While Venom is a major comic book and now live-action big-budget superstar, many fans know his/its origins are far more modest, when Venom was just Spider-Man's 'Black Costume.'
Venom's mythology was at the center of the recent major Marvel Comics event King in Black and the character just received a new Venom ongoing series, and of course, there are the big-screen adaptations featuring actors Topher Grace and most recently Tom Hardy (and a possible third MCU version in the future). But Venom began simply as a seemingly benign new Spider-Man costume.
And according to a tweet by Heritage Auctions, the original page that features that seemingly benign 'first' appearance in 1984's Secret Wars #8 sold on January 13 after what it calls a "heated battle" for $3,360,000.
The page is by artist Mick Zeck from the script by writer (and at the time Marvel editor-in-chief Jim Shooter).
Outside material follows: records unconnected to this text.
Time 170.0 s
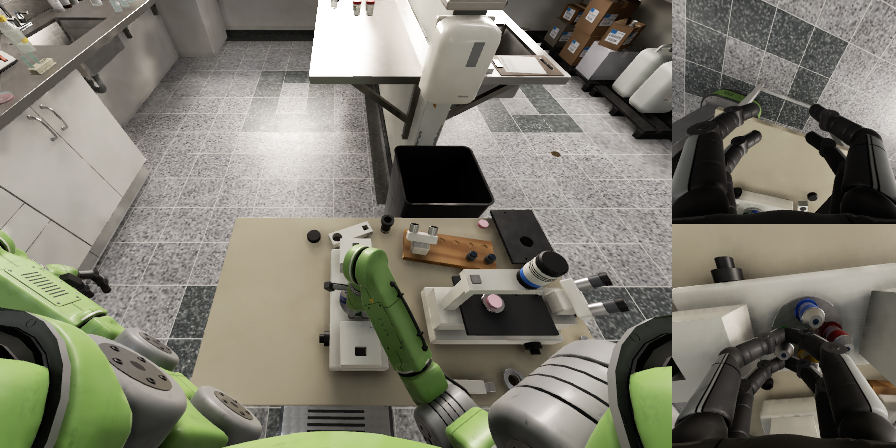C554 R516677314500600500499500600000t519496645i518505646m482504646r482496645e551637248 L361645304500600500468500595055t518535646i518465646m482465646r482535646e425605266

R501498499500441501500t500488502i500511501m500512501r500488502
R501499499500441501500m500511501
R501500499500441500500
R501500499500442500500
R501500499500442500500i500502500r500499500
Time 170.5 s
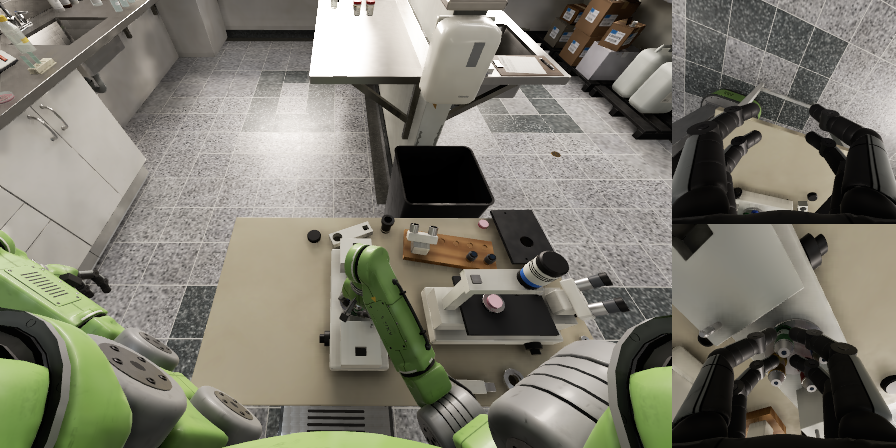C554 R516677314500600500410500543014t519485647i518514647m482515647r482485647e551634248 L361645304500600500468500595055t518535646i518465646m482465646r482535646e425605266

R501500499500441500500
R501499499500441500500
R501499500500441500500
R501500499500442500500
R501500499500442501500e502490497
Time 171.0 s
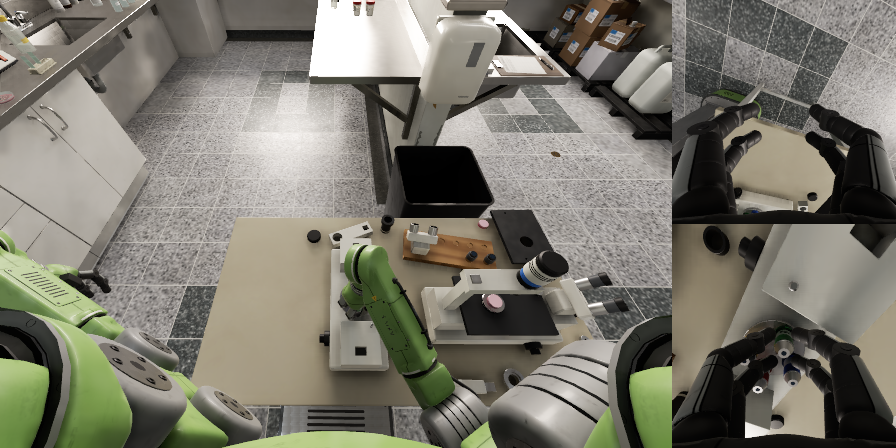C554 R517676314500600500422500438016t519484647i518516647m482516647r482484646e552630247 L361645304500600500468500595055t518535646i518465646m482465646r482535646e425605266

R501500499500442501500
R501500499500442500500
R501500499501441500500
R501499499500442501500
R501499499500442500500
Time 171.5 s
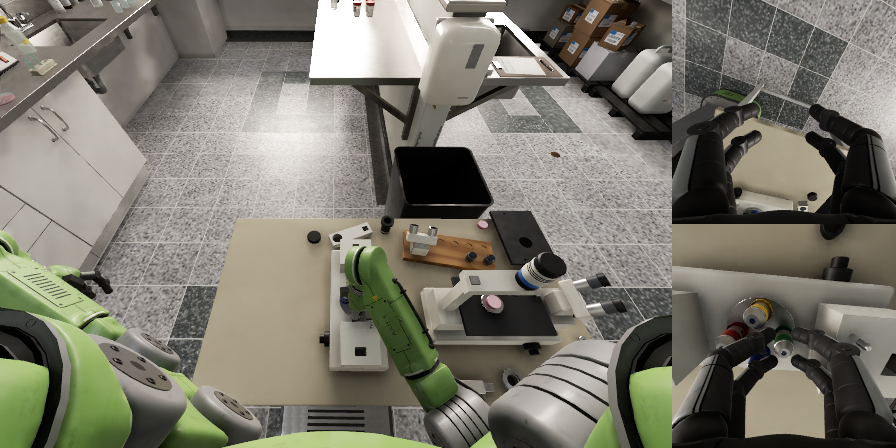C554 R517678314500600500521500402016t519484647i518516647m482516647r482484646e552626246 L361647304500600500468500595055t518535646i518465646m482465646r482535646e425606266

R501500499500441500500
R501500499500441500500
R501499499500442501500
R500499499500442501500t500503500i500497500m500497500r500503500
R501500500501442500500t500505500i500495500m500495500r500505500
It's part of a monthly 12-issue "maxi-series" starring most of Marvel's superstar characters at the time - one of the first for the publisher and precursor for the modern comic book event series.
The original Secret Wars (there has since been a 2015 revival) featured Marvel's most popular heroes and villains transported to an alien world to be pitted against each other in combat for the entertainment of a mysterious, all-powerful villain known as the Beyonder.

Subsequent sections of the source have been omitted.